At a recent job interview I where I failed to obtain the post, I was, on the one hand, convinced I wasn’t being fobbed off when I was told they had found a better person to fill the post.  Instinct told me the interviewer wasn’t faking sincerity and interest.   I knew during the hour’s grilling that I’d hit a couple of fairly minor weak spots in my previous experience and cursed myself at some of the questions I could have answered with more oomph.  On the other hand, was me not getting the post as a result of my partial sight?  Knowing the reasoning behind me not getting this job is the kind of *potential* discrimination we face every day – and its soul destroying.  Did my interviewer have an enlightened, or heaven knows realistic view of my “uniform”?  Did they make all the right noises in the knowledge I might kick off if I it was plain I was being treated as a second-class candidate? 
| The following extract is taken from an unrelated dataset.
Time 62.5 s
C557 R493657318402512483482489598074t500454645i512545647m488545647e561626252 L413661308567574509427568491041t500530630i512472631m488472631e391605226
I reasonably sure I was beaten by someone more experienced than me – so I don’t have a problem with not getting the job. 

Being disabled is like being famous.  You get noticed, pointed at, trolled, abused, ridiculed, told your face doesn’t fit and your presence is equally unwelcome.  However, unlike a celebrity, you don’t get a greasy fat cheque after each theatre appearance, snooker game, book you write, or TV show you rock up to.